Biologists think white nose syndrome kills bats in a couple of ways–first, by covering their faces and wings in a powdery white fungus that makes them itchy, causing them to wake up from hibernation and burn their precious fat reserves. Second, it damages the animals’ sensitive wing membranes, which causes system-wide injury that is still not totally understood. That also hurts their ability to fly.

Bat immune systems try to fight off the fungus, and apparently the system goes into overdrive when hibernating bats wake up. This is called immune reconstitution inflammatory syndrome, or IRIS. It has never been seen before in the wild, and has only been observed once–in AIDS patients.

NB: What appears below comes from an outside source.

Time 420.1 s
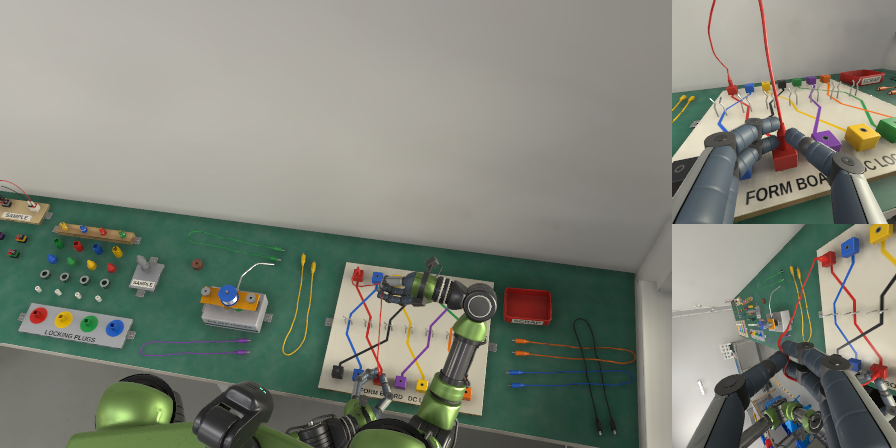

In people with AIDS, the immune system goes into overdrive after antiretroviral drugs suppress HIV infection and restore a person’s health. The immune system then tries to fight off any other underlying infection. In bats, this happens after the animals wake from their winter torpor. During that stage, the immune system is suppressed, which allows the Geomyces destructans fungus to colonize the bats’ skin in the first place. In both cases, the awakened immune system goes out of control and attacks healthy tissue as well as infected cells.

Carol Meteyer, a scientist with the U.S. Geological Survey, noticed the phenomenon while studying sick bats in Wisconsin. “It’s cellular suicide. [The immune system] comes out in a huge wave, going out to those areas of infection and kills everything,” she told the Washington Post. Now she and colleagues at the National Institutes of Health aim to study the similarity between bat and human immune systems, potentially learning how IRIS works in people.

The hypothesis about bat IRIS was published last month in the journal Virulence.